SHADOWING A NURSE PRACTITIONER πŸŒ‘

Venue: The Surgery, Haslingden   


Today, I was given the opportunity to spend my time with the Nurse Practitioner and I was quite surprised as to how similar their role is to GPs. I was able to see some patient consultations and learn some important skills and qualities required in order to work with a healthcare related career. 

The first patient I saw was mother with a 2 week old newborn child regarding the suspicion of a chest infection for herself. The nurse used the stethoscope to listen to her chest and was able to rule out a chest infection immediately due to the fact that her chest sounded very clear and there was no ‘rattling’. She then asked the patient a couple more questions before concluding that she was just suffering from a really bad cough from which she would recover from given time. Despite, the patient not requiring any medicine, the nurse assured her that she had done the right thing by coming in. I am able to reflect that this made the patient feel more comfortable and will also make sure that the patient isn’t veered off coming to the Surgery regarding any other suspicions. Additionally, the nurse prescribed the baby with some nose drops, to help try end prevent the baby from catching the cold from her mother. I learnt that to be a good practioner you will always be actively looking to improve health of anyone irregardless of whether they have specifically voiced a problem or not.

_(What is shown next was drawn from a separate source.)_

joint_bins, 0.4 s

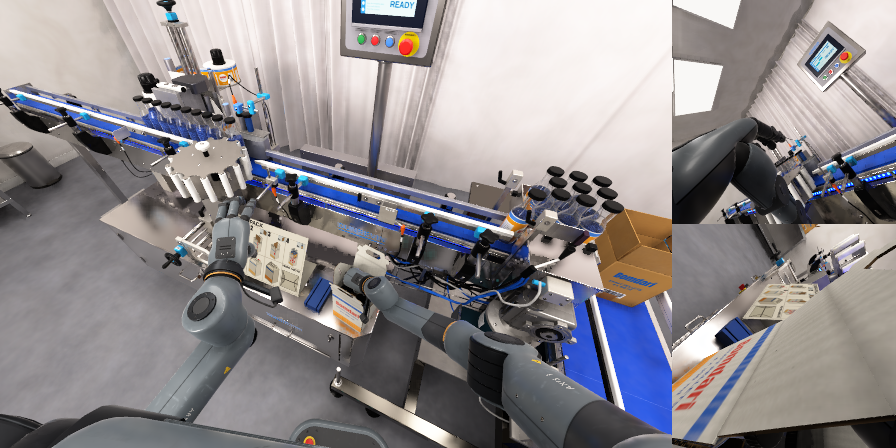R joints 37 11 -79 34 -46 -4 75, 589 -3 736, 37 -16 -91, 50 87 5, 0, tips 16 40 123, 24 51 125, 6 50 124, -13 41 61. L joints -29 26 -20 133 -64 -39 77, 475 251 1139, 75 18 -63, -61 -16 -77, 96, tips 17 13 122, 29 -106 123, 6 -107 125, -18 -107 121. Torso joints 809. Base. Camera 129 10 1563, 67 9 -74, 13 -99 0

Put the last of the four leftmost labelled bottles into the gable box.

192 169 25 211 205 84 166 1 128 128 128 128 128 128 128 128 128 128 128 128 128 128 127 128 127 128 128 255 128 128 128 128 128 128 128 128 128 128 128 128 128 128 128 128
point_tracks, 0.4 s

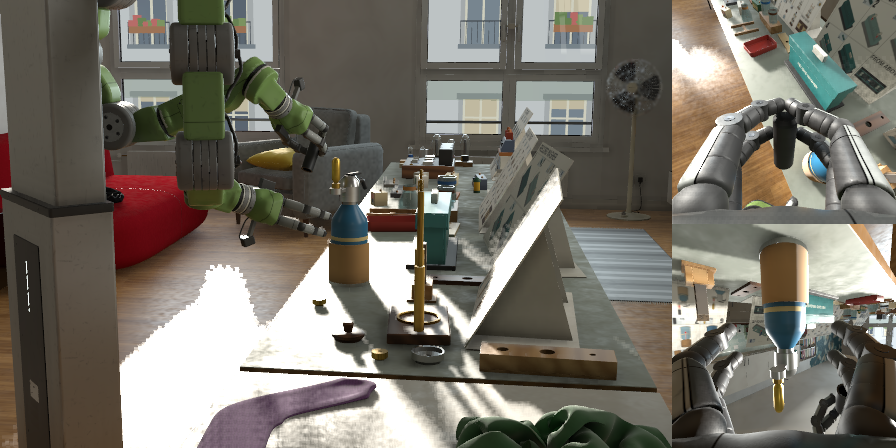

The next patient I saw was a gentleman who had two children: a four year old and a newborn child. He had come to the surgery regarding a concern about Muscular Dystrophy as both his father and brother had suffered from it. He wanted to organise some genetic testing as he was worried about himself and his children. The nurse admitted that she didn’t know much about Muscular Dystrophy so couldn’t advise the patient on the subject now. She said she would speak to the GP and then organise another appointment. I learnt to value integrity as a vital quality for a clinician to posses as you must be very honest and apparent with your patients in order for them to trust you. It’s better to admit that you don’t know rather than providing inaccurate information which could potentially harm a patient. The nurse also had to check which type of Muscular Dystrophy the patient’s brother and father were suffering from. When she did this, she explained to the patient that the reason why he wouldn’t be able to look at the records (confidentiality) so he doesn’t feel like he has been excluded from the consultation. I am able to reflect that being honest with a patient will often have a better result than not as the patient will appreciate the fact that you want to make sure you’re providing them with the correct information.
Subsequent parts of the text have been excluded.